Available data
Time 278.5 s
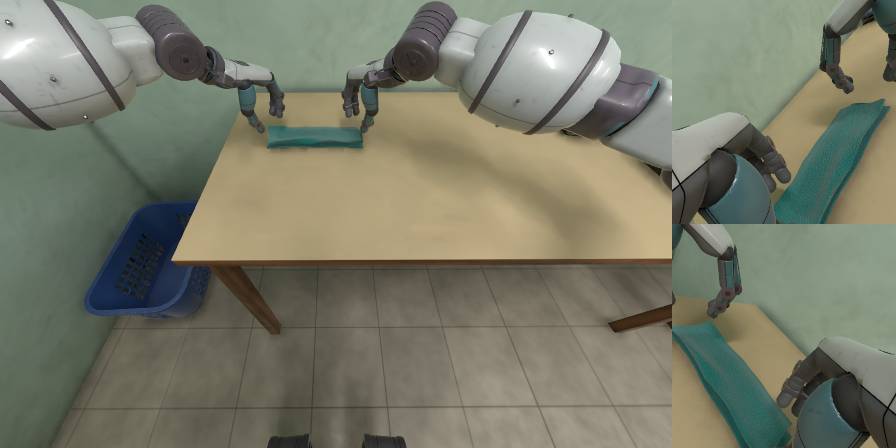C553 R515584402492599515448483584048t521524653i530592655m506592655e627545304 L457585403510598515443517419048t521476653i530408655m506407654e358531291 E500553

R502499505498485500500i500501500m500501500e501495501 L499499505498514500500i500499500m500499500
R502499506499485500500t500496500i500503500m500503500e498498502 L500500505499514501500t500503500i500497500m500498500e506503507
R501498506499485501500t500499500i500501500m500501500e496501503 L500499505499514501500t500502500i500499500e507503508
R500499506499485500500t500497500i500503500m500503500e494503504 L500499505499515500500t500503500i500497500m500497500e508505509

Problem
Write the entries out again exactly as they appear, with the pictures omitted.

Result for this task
Time 278.5 s
C553 R515584402492599515448483584048t521524653i530592655m506592655e627545304 L457585403510598515443517419048t521476653i530408655m506407654e358531291 E500553

R502499505498485500500i500501500m500501500e501495501 L499499505498514500500i500499500m500499500
R502499506499485500500t500496500i500503500m500503500e498498502 L500500505499514501500t500503500i500497500m500498500e506503507
R501498506499485501500t500499500i500501500m500501500e496501503 L500499505499514501500t500502500i500499500e507503508
R500499506499485500500t500497500i500503500m500503500e494503504 L500499505499515500500t500503500i500497500m500497500e508505509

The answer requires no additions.